Unifruco and the serendipitous mite

In 1989, Unifruco Research Services was established to provide research support to the deciduous fruit industry, and Addison relocated to Stellenbosch. Around this time, Pringle persuaded the pome fruit industry to import a predatory mite and employ an American entomologist to breed it locally for mite biocontrol. “What was instrumental was that the American said he needed two technicians,” says Addison. “So, we employed Joyene Isaacs and Roberta Burgess, and the three of us had a lot of fun, collected huge amounts of data and concluded this predatory mite didn’t work.”

Isaacs became the head of the Western Cape Department of Agriculture and currently chairs the Agricultural Research Council. Burgess is the senior manager of the Research and Technology Development Services Programme in the Northern Cape Department of Agriculture, Environmental Affairs, Rural Development and Land Reform.

Meanwhile, the crop-protection industry imported a second predatory mite, which they hoped to commercialise. Serendipitously, the culture was contaminated with Neoseiulus (Typhlodromus) californicus. “Suddenly, in Elgin, we started picking up this mite that wasn’t one we’d released,” says Addison. “It spread like wildfire and did a great job, so it was an accidental release of a biocontrol agent that worked well.”

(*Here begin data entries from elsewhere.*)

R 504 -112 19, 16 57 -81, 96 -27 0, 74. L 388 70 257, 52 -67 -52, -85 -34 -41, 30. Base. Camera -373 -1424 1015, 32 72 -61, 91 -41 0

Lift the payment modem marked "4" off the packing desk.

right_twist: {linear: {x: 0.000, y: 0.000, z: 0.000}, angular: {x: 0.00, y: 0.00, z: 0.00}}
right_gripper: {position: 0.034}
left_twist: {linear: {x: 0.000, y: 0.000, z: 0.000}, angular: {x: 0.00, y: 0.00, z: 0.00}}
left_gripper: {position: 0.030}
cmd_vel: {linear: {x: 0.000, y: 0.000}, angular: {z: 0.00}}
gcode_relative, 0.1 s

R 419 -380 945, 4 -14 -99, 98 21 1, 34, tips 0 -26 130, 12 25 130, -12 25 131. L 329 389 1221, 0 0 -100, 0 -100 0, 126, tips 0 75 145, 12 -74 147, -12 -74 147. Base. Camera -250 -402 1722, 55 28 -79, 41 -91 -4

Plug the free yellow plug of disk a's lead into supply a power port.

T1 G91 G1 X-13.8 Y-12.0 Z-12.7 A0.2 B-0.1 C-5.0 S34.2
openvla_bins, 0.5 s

Sterile fruit flies and codling moths

The deregulation of the fruit industry in 1997 saw the Deciduous Fruit Producers’ Trust — which became Hortgro in 2013 — replace Unifruco. Addison continued researching resistance in codling moth, collaborating with Riedl, and eventually spending a year at Oregon State University. When he returned, his laboratory had been dismantled to make space for the new Deciduous Fruit Producers’ Trust management, including the newly appointed manager, Hugh Campbell. Although the transition period was disruptive and funding was scarce, two notable advances in integrated pest management occurred — pheromone disruption and sterile insect technique. “The whole industry adopted pheromone disruption for codling moth almost simultaneously,” says Addison. “There was money for sterile fruit flies and false codling moth, and I said, what about codling moth?”

With the support of Campbell and the technical skills of Dalene Stenekamp, Addison cultured and irradiated codling moths. This led to the establishment of the insectary at Welgevallen, which now forms part of PHYLA, the pome- and stone-fruit industry’s bespoke phytosanitary research facility. The sterile insect technique for fruit flies and false codling moths is now well-established, but the codling-moth project was eventually shut down due to cost concerns and limited uptake. Addison thinks this was short-sighted. “There are gaps in mating disruption in some orchards,” he notes. “With steriles, you could suppress the moths to very low levels.”

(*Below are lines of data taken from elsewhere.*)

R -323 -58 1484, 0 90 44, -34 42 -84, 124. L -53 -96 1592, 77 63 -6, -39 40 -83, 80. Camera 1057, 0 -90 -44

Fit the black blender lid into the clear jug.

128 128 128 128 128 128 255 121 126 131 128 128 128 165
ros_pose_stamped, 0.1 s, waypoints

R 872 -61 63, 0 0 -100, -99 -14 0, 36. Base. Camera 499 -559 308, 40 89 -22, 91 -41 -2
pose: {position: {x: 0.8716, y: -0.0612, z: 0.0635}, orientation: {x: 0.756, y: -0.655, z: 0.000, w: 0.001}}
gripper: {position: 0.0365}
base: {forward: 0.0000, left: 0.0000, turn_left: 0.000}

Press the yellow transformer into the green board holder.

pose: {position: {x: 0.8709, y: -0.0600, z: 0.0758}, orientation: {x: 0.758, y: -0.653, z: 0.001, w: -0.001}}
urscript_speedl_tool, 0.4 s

Pest control today and tomorrow

Addison moved to an office in the Department of Conservation Ecology and Entomology at Stellenbosch University in 2000 and became more involved in teaching. “It has been fun to see the people coming through the University system,” he says. “We’ve put through many students, and it’s been the best experience of my life.”

He has mixed feelings about the status of crop protection. “Is our pest control as integrated as it could be? No. Are we chemically dependent? Yes. We have reasonable control of our pests, but are at risk.” Biocontrol is an area where Addison thinks more needs to be done, and he still believes that sterile codling moths are a missed opportunity. Pheromone disruption has been a game-changer but driven mainly by the crop-protection industry.

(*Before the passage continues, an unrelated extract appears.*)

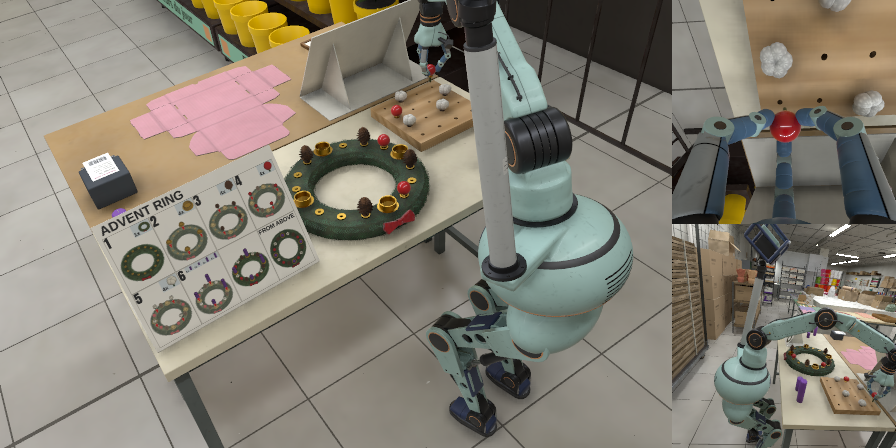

Addison retired as the Hortgro crop protection programme manager on 30 September 2024 and will continue on a contract basis at Hortgro Science as a crop protection researcher. While his appointment was originally motivated by concerns about resistance, the need for integrated pest management has only grown over the past nearly four decades. “Things have changed. There’s much more external pressure on the industry,” reflects Addison, “And there will be considerably more over the next ten years, especially with trying to control invasive pests.”